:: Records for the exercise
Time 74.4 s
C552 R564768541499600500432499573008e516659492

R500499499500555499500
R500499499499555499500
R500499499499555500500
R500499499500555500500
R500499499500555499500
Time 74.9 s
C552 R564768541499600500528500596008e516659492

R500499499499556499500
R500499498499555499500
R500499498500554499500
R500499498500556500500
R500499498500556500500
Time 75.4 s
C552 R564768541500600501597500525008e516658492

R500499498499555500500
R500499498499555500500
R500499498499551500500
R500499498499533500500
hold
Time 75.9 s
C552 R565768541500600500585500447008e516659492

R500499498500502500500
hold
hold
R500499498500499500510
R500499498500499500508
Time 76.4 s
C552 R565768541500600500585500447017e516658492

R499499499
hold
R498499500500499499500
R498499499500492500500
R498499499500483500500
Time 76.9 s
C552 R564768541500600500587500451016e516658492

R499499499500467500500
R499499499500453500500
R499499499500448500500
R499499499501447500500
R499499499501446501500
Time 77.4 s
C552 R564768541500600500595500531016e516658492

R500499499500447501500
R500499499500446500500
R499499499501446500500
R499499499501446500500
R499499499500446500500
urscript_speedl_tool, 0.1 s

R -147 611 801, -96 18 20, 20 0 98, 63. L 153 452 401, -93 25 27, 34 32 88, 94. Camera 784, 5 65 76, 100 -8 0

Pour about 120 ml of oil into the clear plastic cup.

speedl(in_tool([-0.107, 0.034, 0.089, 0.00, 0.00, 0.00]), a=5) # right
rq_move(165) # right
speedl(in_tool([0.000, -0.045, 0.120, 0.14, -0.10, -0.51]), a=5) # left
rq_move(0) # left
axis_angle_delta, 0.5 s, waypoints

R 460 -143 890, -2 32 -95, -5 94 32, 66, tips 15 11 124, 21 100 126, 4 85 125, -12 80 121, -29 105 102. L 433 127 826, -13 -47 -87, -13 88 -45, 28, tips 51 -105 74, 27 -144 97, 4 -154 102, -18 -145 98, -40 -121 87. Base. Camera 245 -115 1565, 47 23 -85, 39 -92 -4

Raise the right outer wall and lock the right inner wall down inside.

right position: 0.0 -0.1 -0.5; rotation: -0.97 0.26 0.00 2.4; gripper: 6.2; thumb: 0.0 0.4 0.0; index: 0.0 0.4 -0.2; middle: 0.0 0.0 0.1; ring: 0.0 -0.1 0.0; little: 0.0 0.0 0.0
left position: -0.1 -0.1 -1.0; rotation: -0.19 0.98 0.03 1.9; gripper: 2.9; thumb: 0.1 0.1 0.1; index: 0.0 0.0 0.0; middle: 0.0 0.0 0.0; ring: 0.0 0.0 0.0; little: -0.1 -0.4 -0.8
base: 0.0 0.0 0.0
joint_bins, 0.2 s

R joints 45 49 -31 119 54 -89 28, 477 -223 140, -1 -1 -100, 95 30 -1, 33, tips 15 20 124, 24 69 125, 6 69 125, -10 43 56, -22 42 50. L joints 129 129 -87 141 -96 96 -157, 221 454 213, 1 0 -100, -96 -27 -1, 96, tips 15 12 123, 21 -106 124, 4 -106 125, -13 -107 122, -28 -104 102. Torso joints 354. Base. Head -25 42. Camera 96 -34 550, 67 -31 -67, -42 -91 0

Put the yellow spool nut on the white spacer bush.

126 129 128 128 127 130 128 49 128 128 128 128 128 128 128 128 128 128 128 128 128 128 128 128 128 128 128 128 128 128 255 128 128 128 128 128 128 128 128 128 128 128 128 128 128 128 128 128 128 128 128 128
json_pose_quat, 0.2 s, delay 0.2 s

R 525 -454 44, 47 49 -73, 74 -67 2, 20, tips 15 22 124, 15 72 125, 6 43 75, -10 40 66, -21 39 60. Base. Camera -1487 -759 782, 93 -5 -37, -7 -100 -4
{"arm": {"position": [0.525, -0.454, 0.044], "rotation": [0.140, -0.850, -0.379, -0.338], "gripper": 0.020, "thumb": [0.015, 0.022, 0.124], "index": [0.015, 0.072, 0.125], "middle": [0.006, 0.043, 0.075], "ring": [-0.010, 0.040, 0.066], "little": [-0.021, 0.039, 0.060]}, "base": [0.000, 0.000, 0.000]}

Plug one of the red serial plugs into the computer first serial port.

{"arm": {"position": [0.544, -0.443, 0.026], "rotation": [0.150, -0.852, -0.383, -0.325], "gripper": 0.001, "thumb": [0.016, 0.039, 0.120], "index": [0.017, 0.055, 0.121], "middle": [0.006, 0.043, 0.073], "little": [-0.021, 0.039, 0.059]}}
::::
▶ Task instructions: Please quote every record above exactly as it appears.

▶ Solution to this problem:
Time 74.4 s
C552 R564768541499600500432499573008e516659492

R500499499500555499500
R500499499499555499500
R500499499499555500500
R500499499500555500500
R500499499500555499500
Time 74.9 s
C552 R564768541499600500528500596008e516659492

R500499499499556499500
R500499498499555499500
R500499498500554499500
R500499498500556500500
R500499498500556500500
Time 75.4 s
C552 R564768541500600501597500525008e516658492

R500499498499555500500
R500499498499555500500
R500499498499551500500
R500499498499533500500
hold
Time 75.9 s
C552 R565768541500600500585500447008e516659492

R500499498500502500500
hold
hold
R500499498500499500510
R500499498500499500508
Time 76.4 s
C552 R565768541500600500585500447017e516658492

R499499499
hold
R498499500500499499500
R498499499500492500500
R498499499500483500500
Time 76.9 s
C552 R564768541500600500587500451016e516658492

R499499499500467500500
R499499499500453500500
R499499499500448500500
R499499499501447500500
R499499499501446501500
Time 77.4 s
C552 R564768541500600500595500531016e516658492

R500499499500447501500
R500499499500446500500
R499499499501446500500
R499499499501446500500
R499499499500446500500
urscript_speedl_tool, 0.1 s

R -147 611 801, -96 18 20, 20 0 98, 63. L 153 452 401, -93 25 27, 34 32 88, 94. Camera 784, 5 65 76, 100 -8 0

Pour about 120 ml of oil into the clear plastic cup.

speedl(in_tool([-0.107, 0.034, 0.089, 0.00, 0.00, 0.00]), a=5) # right
rq_move(165) # right
speedl(in_tool([0.000, -0.045, 0.120, 0.14, -0.10, -0.51]), a=5) # left
rq_move(0) # left
axis_angle_delta, 0.5 s, waypoints

R 460 -143 890, -2 32 -95, -5 94 32, 66, tips 15 11 124, 21 100 126, 4 85 125, -12 80 121, -29 105 102. L 433 127 826, -13 -47 -87, -13 88 -45, 28, tips 51 -105 74, 27 -144 97, 4 -154 102, -18 -145 98, -40 -121 87. Base. Camera 245 -115 1565, 47 23 -85, 39 -92 -4

Raise the right outer wall and lock the right inner wall down inside.

right position: 0.0 -0.1 -0.5; rotation: -0.97 0.26 0.00 2.4; gripper: 6.2; thumb: 0.0 0.4 0.0; index: 0.0 0.4 -0.2; middle: 0.0 0.0 0.1; ring: 0.0 -0.1 0.0; little: 0.0 0.0 0.0
left position: -0.1 -0.1 -1.0; rotation: -0.19 0.98 0.03 1.9; gripper: 2.9; thumb: 0.1 0.1 0.1; index: 0.0 0.0 0.0; middle: 0.0 0.0 0.0; ring: 0.0 0.0 0.0; little: -0.1 -0.4 -0.8
base: 0.0 0.0 0.0
joint_bins, 0.2 s

R joints 45 49 -31 119 54 -89 28, 477 -223 140, -1 -1 -100, 95 30 -1, 33, tips 15 20 124, 24 69 125, 6 69 125, -10 43 56, -22 42 50. L joints 129 129 -87 141 -96 96 -157, 221 454 213, 1 0 -100, -96 -27 -1, 96, tips 15 12 123, 21 -106 124, 4 -106 125, -13 -107 122, -28 -104 102. Torso joints 354. Base. Head -25 42. Camera 96 -34 550, 67 -31 -67, -42 -91 0

Put the yellow spool nut on the white spacer bush.

126 129 128 128 127 130 128 49 128 128 128 128 128 128 128 128 128 128 128 128 128 128 128 128 128 128 128 128 128 128 255 128 128 128 128 128 128 128 128 128 128 128 128 128 128 128 128 128 128 128 128 128
json_pose_quat, 0.2 s, delay 0.2 s

R 525 -454 44, 47 49 -73, 74 -67 2, 20, tips 15 22 124, 15 72 125, 6 43 75, -10 40 66, -21 39 60. Base. Camera -1487 -759 782, 93 -5 -37, -7 -100 -4
{"arm": {"position": [0.525, -0.454, 0.044], "rotation": [0.140, -0.850, -0.379, -0.338], "gripper": 0.020, "thumb": [0.015, 0.022, 0.124], "index": [0.015, 0.072, 0.125], "middle": [0.006, 0.043, 0.075], "ring": [-0.010, 0.040, 0.066], "little": [-0.021, 0.039, 0.060]}, "base": [0.000, 0.000, 0.000]}

Plug one of the red serial plugs into the computer first serial port.

{"arm": {"position": [0.544, -0.443, 0.026], "rotation": [0.150, -0.852, -0.383, -0.325], "gripper": 0.001, "thumb": [0.016, 0.039, 0.120], "index": [0.017, 0.055, 0.121], "middle": [0.006, 0.043, 0.073], "little": [-0.021, 0.039, 0.059]}}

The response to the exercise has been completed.